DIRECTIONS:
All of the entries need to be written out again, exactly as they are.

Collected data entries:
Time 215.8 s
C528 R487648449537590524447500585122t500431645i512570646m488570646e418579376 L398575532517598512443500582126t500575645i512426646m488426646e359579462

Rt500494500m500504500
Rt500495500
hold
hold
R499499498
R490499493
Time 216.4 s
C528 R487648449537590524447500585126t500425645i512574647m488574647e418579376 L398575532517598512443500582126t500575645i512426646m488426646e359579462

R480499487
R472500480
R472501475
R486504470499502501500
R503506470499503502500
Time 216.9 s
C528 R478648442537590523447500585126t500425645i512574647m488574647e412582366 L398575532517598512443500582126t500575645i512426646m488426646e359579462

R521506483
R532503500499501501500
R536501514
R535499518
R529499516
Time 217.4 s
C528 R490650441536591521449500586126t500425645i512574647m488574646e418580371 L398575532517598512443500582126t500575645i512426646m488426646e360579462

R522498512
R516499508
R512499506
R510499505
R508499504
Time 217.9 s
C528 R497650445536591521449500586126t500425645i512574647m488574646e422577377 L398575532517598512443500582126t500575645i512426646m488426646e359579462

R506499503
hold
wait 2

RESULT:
Time 215.8 s
C528 R487648449537590524447500585122t500431645i512570646m488570646e418579376 L398575532517598512443500582126t500575645i512426646m488426646e359579462

Rt500494500m500504500
Rt500495500
hold
hold
R499499498
R490499493
Time 216.4 s
C528 R487648449537590524447500585126t500425645i512574647m488574647e418579376 L398575532517598512443500582126t500575645i512426646m488426646e359579462

R480499487
R472500480
R472501475
R486504470499502501500
R503506470499503502500
Time 216.9 s
C528 R478648442537590523447500585126t500425645i512574647m488574647e412582366 L398575532517598512443500582126t500575645i512426646m488426646e359579462

R521506483
R532503500499501501500
R536501514
R535499518
R529499516
Time 217.4 s
C528 R490650441536591521449500586126t500425645i512574647m488574646e418580371 L398575532517598512443500582126t500575645i512426646m488426646e360579462

R522498512
R516499508
R512499506
R510499505
R508499504
Time 217.9 s
C528 R497650445536591521449500586126t500425645i512574647m488574646e422577377 L398575532517598512443500582126t500575645i512426646m488426646e359579462

R506499503
hold
wait 2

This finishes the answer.